Hong Kong protesters donned Halloween masks in Lan Kuwai Fong on Thursday night, refuting an emergency law banning face cover.
Anthony Wallace | AFP | Getty Images
Hong Kong's economy is likely to "remain weak" for the remainder of this year, economists and trade experts told CNBC on Friday.
"They are hitting two fronts. Protests are affecting retail sales. This affects tourism. Plus, of course, you have an American-Chinese trade war that affects exports. So, we expect, that we are not likely to see positive growth in Q4. We will see a further contraction, "said Sian Fenner, Asia's leading economist at Oxford Economics.
The Asian financial hub slid into recession for the first time in a decade in the third quarter, according to government data released Thursday. The city statistics agency said domestic consumption is weakening amid ongoing anti-government protests. He also cited the prolonged US-China trade war as another factor, as Hong Kong reported an "increased decline" in exports.
Billy Wong, Deputy Director of Research at the Hong Kong Trade Development Council, said Hong Kong's negative growth did not exactly come as a surprise.
"The number is not so happy, but I would not say it is really a surprise. "I think Hong Kong was really expected to face an economic downturn," Wong said.

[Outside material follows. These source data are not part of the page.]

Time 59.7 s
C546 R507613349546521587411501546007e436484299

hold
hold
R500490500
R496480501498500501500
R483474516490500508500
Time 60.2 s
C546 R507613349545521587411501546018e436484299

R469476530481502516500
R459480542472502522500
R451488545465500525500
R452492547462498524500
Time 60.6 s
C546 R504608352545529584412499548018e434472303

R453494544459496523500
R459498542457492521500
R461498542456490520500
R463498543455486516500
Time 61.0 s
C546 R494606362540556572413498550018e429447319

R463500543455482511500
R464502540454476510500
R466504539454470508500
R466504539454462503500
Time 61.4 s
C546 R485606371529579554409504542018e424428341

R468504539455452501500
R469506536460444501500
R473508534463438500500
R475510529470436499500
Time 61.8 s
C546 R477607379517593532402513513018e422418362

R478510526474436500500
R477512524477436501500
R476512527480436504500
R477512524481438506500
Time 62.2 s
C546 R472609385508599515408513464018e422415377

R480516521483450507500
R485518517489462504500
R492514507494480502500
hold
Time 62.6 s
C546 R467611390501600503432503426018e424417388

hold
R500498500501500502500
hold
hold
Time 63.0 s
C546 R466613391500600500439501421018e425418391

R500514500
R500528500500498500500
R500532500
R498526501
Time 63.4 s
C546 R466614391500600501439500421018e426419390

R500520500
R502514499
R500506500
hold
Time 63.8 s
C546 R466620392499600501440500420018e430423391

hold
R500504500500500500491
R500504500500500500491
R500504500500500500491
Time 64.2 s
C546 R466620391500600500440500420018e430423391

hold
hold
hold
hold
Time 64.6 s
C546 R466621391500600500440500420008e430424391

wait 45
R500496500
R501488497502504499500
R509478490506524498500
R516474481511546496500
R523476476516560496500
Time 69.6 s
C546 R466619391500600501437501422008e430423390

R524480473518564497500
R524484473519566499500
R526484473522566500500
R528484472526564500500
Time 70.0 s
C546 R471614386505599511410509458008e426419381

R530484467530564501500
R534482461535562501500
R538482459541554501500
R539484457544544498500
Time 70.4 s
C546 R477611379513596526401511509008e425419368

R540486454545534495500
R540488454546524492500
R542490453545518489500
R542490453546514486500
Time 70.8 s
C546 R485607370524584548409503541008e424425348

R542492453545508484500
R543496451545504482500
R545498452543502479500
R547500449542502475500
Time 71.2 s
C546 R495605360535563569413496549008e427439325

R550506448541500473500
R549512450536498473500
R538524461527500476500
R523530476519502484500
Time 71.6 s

He agreed that trade war and protests were the major contributing factors to the shrinking Hong Kong economy. Wong, however, noted that while exports slowed last November, the city's GDP did not shrink until the third quarter of this year. When asked, he agreed that low consumption and a sluggish economy could lead to layoffs in sectors such as dining and retail.
But one industry has seen positive growth, Wong said. Because people are avoiding the streets, supermarkets are taking advantage as people buy more household needs, he said.
Low consumer spending
Local businesses told CNBC that they are certainly feeling the financial impact of domestic unrest. Even the shops in the usually bustling Van Chai neighborhood are amazed.
Kitty Chan, who works at her parents' flower shop, said she noticed that far fewer people buy feature bouquets. She estimated that the profit had dropped by 50% for the store, which she said had been in the area for 15 years.
"If the protest continues, I think it's really gone … They'll come to buy the flower at
Andy Ho, who works at a pharmacy in Wan Tea, gave similar grim figures:" Our store has been here for 50 years . Our business has really declined in recent months – nearly 40%. "
He said that while social unrest remains unresolved, the economy" will remain weak. "
" For our store, 70% of our customers are local and 30% are tourists, among 30% of tourists 80% of them have disappeared. As for the locals, in recent months people have really been less tends to spend … the economy in the next few months will still be weak, "said Ho.
Hong Kong – a former British colony returned to Chinese rule in 1997 – has been crippled by a widespread demon of suffering since early June. Reuters reported Thursday that local police were using tear gas to disperse hundreds of protesters, many dressed in black and wearing now-banned face masks mixed with people dressed for Halloween in the city.
The Oxford Economy & # 39; Fenner said that the biggest uncertainty for the city right now is when protests will end and "until it stops" key local drivers such as retailers and tourism will struggle to grow.
China-US Trade War
In a note dated Friday, Bank of America Meryl Lynch wrote that Hong Kong could face "prolonged recession" and lower its full-year GDP forecast to 2.1% annually decline. The previous GDP forecast for 2019 predicted a more subdued decline of 0.1%.
'Hong Kong is particularly vulnerable to weakness in external demand, given its dependence on tourism and its dependence on the Chinese economy. Many sectors (tourism, retail, hotel, catering and transport) have already been hit by months of disruption to businesses. Not to mention that high levels of insecurity also significantly eroded business confidence and depressed investment demand, "the bank wrote.
The US and China were set to meet in Chile to sign a" first phase "of the trade deal. But the president Donald Trump announced that the trip was canceled on Thursday due to protests in the South American nation, adding that "a new location will be announced soon" for the two leaders to sign.
While the Oxford economy phase, "Fenner said" phase one was "probably "Will continue e.g. okay, that doesn't mean the trade war is over. She said there would probably be more flip flops, but probably no more escalation in tariffs.
"But the damage is already done. We already have tariffs, about 18% on average 18 months ago. They are now above 20%. And we are not looking to eliminate these tariffs any time soon, "Fener said.
Without an extreme view of either the protests or the trade tensions between China and the US, HKTDC's Wong said, "things will remain weak by the end of this year."
But Wong hopes that as China and the US see a slowdown in their economies, they will be more likely to strike a deal. and thus relieve some trade pressure on Hong Kong.
– Vivian Kam of CNBC contributed to this report.
Correction: This story has been updated to reflect that the Van Tea Flower Shop has been open for 15 years. A previous version mistakenly noted how long it had worked.